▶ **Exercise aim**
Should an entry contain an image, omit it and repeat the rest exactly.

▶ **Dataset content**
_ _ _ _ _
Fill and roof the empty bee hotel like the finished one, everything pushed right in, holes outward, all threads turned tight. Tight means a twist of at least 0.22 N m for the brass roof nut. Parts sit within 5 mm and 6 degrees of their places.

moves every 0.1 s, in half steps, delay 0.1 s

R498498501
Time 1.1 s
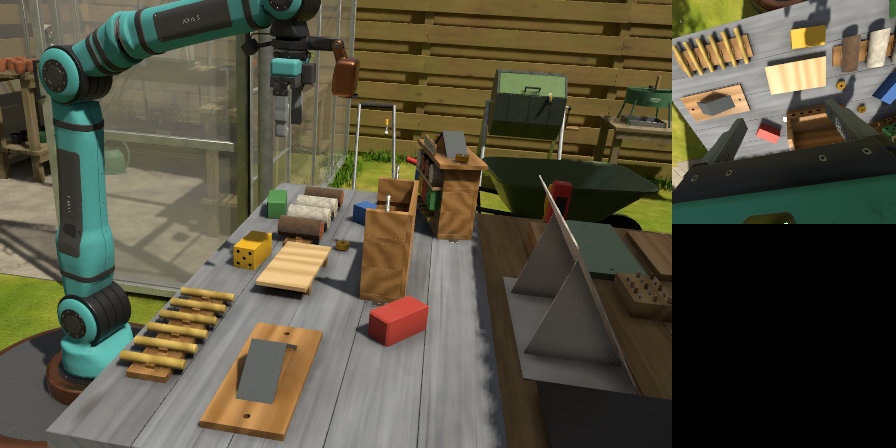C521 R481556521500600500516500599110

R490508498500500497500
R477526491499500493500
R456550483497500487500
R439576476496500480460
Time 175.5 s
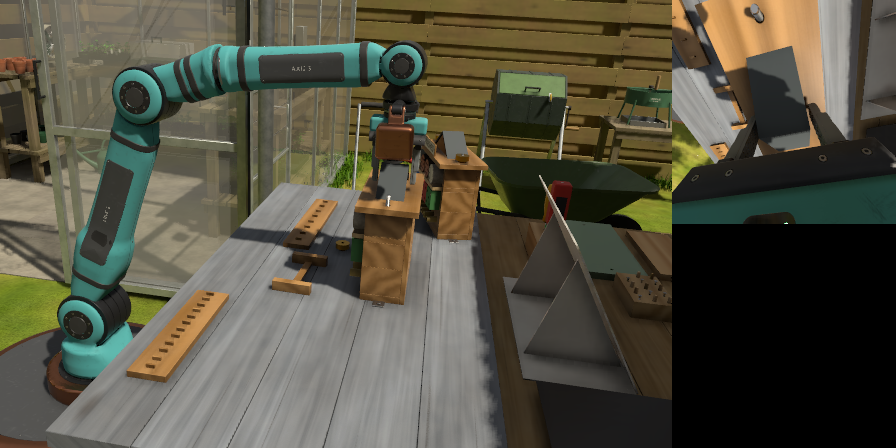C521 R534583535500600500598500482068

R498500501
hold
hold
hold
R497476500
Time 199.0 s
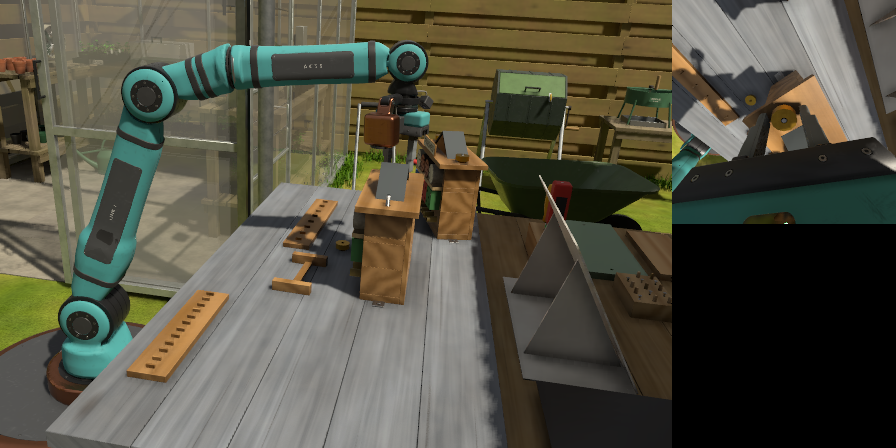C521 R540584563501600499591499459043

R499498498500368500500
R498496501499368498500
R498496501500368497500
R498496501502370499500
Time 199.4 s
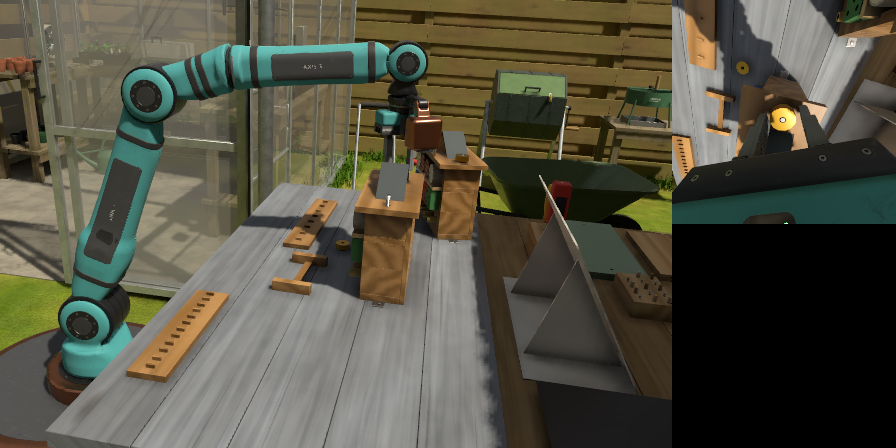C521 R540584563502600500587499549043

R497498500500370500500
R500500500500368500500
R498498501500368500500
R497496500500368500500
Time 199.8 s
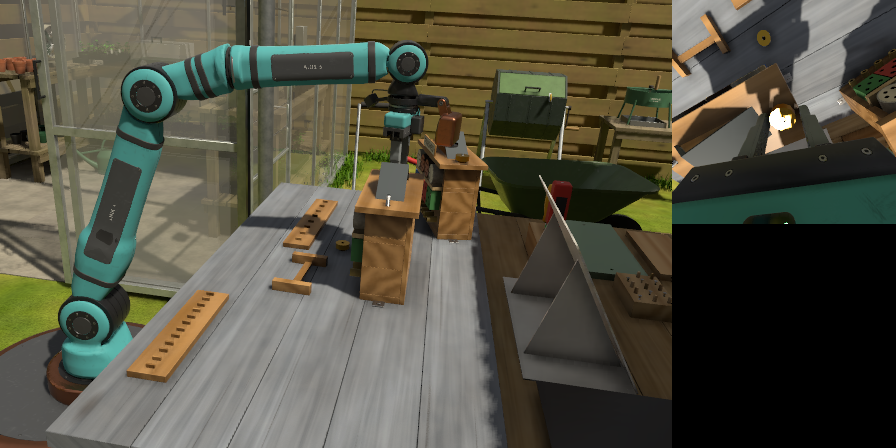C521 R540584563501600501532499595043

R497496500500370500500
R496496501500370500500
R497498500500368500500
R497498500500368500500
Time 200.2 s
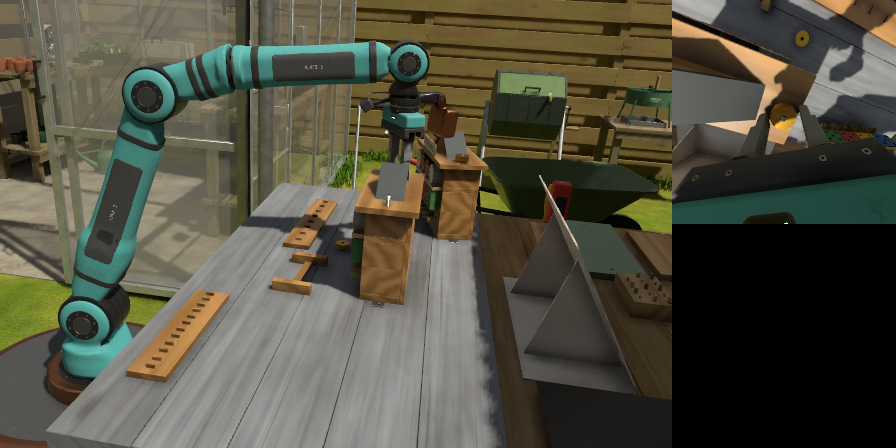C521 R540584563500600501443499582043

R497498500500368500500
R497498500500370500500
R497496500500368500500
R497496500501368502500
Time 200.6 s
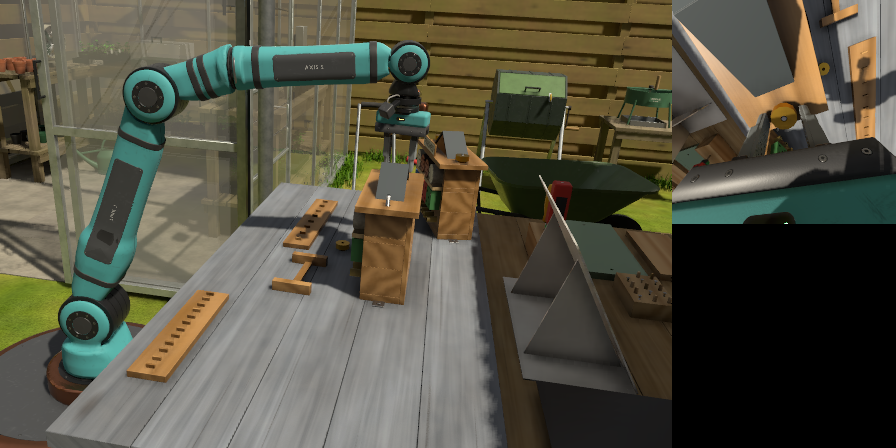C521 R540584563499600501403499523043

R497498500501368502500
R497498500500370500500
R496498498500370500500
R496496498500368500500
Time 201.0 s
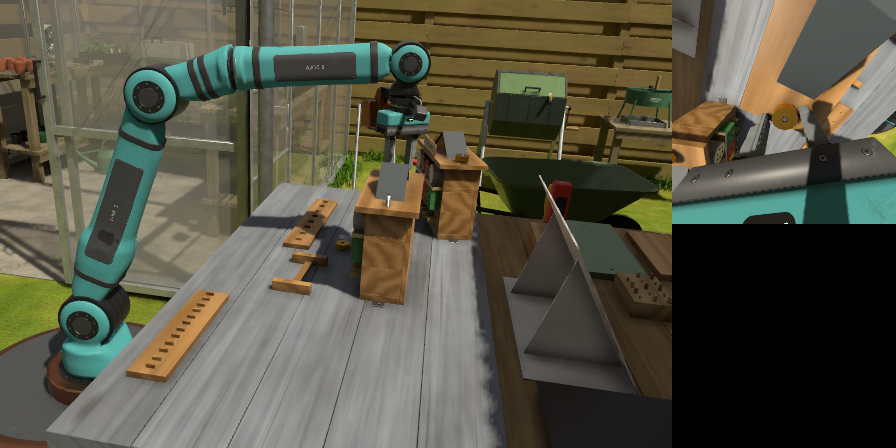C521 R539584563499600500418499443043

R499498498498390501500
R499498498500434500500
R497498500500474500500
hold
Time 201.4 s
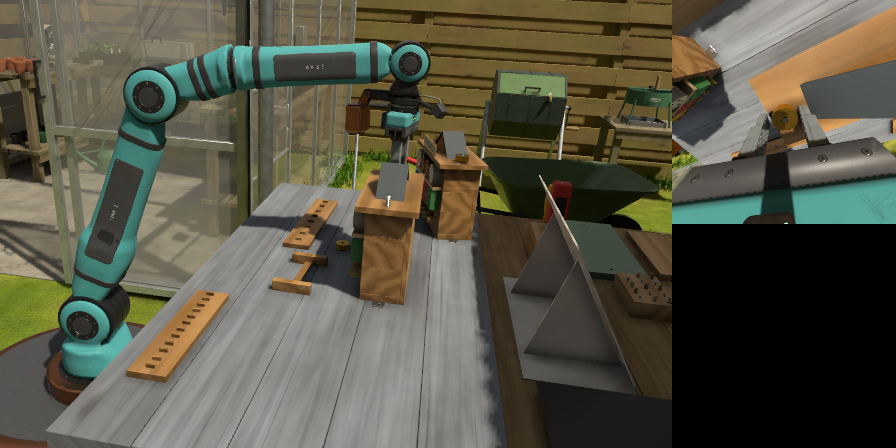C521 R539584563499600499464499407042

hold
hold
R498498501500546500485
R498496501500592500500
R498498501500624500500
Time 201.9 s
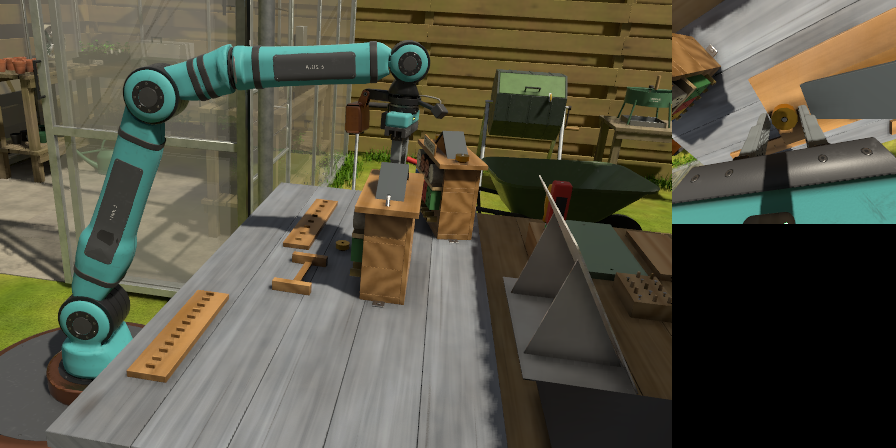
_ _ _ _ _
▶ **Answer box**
Fill and roof the empty bee hotel like the finished one, everything pushed right in, holes outward, all threads turned tight. Tight means a twist of at least 0.22 N m for the brass roof nut. Parts sit within 5 mm and 6 degrees of their places.

moves every 0.1 s, in half steps, delay 0.1 s

R498498501
Time 1.1 s
C521 R481556521500600500516500599110

R490508498500500497500
R477526491499500493500
R456550483497500487500
R439576476496500480460
Time 175.5 s
C521 R534583535500600500598500482068

R498500501
hold
hold
hold
R497476500
Time 199.0 s
C521 R540584563501600499591499459043

R499498498500368500500
R498496501499368498500
R498496501500368497500
R498496501502370499500
Time 199.4 s
C521 R540584563502600500587499549043

R497498500500370500500
R500500500500368500500
R498498501500368500500
R497496500500368500500
Time 199.8 s
C521 R540584563501600501532499595043

R497496500500370500500
R496496501500370500500
R497498500500368500500
R497498500500368500500
Time 200.2 s
C521 R540584563500600501443499582043

R497498500500368500500
R497498500500370500500
R497496500500368500500
R497496500501368502500
Time 200.6 s
C521 R540584563499600501403499523043

R497498500501368502500
R497498500500370500500
R496498498500370500500
R496496498500368500500
Time 201.0 s
C521 R539584563499600500418499443043

R499498498498390501500
R499498498500434500500
R497498500500474500500
hold
Time 201.4 s
C521 R539584563499600499464499407042

hold
hold
R498498501500546500485
R498496501500592500500
R498498501500624500500
Time 201.9 s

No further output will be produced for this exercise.